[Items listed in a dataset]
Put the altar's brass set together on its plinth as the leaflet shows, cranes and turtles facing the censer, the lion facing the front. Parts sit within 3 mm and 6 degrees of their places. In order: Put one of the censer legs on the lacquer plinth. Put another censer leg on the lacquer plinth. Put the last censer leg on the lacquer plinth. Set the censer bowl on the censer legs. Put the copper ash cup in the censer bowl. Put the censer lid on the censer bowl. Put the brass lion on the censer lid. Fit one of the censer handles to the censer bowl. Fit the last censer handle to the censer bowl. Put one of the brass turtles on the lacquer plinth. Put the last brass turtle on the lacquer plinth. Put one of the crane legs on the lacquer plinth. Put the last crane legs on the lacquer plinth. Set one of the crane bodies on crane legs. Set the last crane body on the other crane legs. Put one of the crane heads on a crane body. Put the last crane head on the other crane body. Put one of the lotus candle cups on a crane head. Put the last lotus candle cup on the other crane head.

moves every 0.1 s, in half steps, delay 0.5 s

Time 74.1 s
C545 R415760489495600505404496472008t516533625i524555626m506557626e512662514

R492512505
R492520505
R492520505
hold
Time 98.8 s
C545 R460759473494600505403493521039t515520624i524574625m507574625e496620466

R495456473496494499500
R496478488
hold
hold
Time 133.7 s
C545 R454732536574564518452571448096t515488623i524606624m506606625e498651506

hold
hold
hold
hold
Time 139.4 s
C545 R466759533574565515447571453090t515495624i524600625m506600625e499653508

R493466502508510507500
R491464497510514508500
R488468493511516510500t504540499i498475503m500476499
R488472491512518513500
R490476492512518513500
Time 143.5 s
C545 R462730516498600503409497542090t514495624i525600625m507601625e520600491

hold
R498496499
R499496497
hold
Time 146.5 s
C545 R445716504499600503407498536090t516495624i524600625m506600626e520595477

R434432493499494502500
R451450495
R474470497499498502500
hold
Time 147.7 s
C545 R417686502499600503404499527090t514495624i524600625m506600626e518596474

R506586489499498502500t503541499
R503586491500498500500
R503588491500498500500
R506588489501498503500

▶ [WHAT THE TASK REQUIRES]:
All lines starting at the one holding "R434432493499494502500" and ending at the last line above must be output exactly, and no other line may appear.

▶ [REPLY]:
R434432493499494502500
R451450495
R474470497499498502500
hold
Time 147.7 s
C545 R417686502499600503404499527090t514495624i524600625m506600626e518596474

R506586489499498502500t503541499
R503586491500498500500
R503588491500498500500
R506588489501498503500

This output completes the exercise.